Aditi Verma receives Catalyst Grant from Graham Sustainability Institute
Verma and her team are developing a participatory approach to nuclear energy infrastructure design.
Verma and her team are developing a participatory approach to nuclear energy infrastructure design.
A project led by Aditi Verma has received a Catalyst grant from the Graham Sustainability Institute. Verma is a U-M Nuclear Engineering & Radiological Sciences (NERS) Assistant Research Scientist (Assistant Professor, Fall 2022), and also a member of the Fastest Path to Zero Initiative team.
According to Graham, the five newly awarded catalyst grants will fund projects designed to advance potential infrastructure solutions across energy, transportation, and the built environment. The projects will facilitate climate change adaptation, test products aimed to reduce carbon emissions, and foreground equity and justice in sustainability interventions.
Verma’s project will lay the groundwork for the development of a participatory approach to the design of nuclear energy infrastructure – with a particular focus on advanced reactor design. Building on previously developed participatory design approaches in other engineering domains and insights garnered through consultations with Westinghouse designers and host community members identified by the Energy Communities Alliance, the research team aims to secure long-term funding to produce a methodology that can be utilized in the development of small reactors that serve as community-scale sources of energy.
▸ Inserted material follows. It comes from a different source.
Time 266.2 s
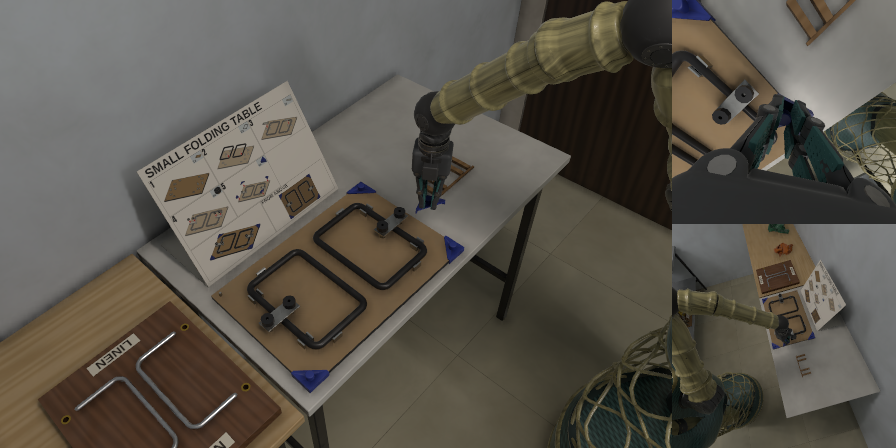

This important work will help ensure the equitable and just deployment of new nuclear energy technologies.
Nuclear energy’s powerful potential to advance decarbonization of the energy sector is compromised by a number of legacy issues. Historically, developers have failed to engage host communities as part of the design and development process. Plant construction has displaced indigenous communities and involved unduly high costs and lead times. Land and water resources risk contamination in the event of an accident. To reduce barriers to new nuclear energy development, these issues must be addressed.
“Many nuclear reactor designers are actively trying to avoid repeating history’s missteps by designing smaller, less complex, potentially factory-fabricable, safe reactors,” said Verma. “Increasingly, designers recognize the need to incorporate community input early on in the design process. Simultaneously, communities that are likely to host such reactor facilities are keen to provide input. However, both designers and communities lack a systematic approach or methodology to engage with each other such that community input can be incorporated into reactor design. This marks a critical gap in current advanced nuclear reactor development efforts – a gap we seek to fill through this work.”
“I’m excited to see Dr. Verma take the lead nationally in advancing the knowledge of the issues beyond technology development that are critical to successful deployment,” said NERS Department Chair Todd Allen.
Verma’s interdisciplinary project team and partners include Shanna Daly, Co-PI (Mechanical Engineering); Michael Craig, Co-PI (SEAS); Diane Hirshberg (University of Alaska Anchorage); Tim Kalke (Sustainable Energy for Galena, AK); Joseph Halackna (Westinghouse); Harold Maguire (Westinghouse); Kara Colton (Energy Communities Alliance). Student researchers on this team include River Bennett (NERS), Xiao Guo (UM SEAS) and Peter Wacnik (Mechanical Engineering). They will be joined by NERS student Nathan Piersma over the summer.
“I see the Catalyst grant as the starting point for a long-term research project,” said Verma. “Through the Catalyst project, we are exploring ways to design nuclear energy technologies in inclusive and participatory ways. More broadly, I believe such participatory design approaches are needed for the development of energy technologies as well as large physical infrastructure. As we plan for a transition to equitable, low- to zero-carbon energy and physical infrastructure systems, we, as engineers and developers of these systems, should actively be asking ourselves how these systems can be designed, developed, and governed in equitable ways.”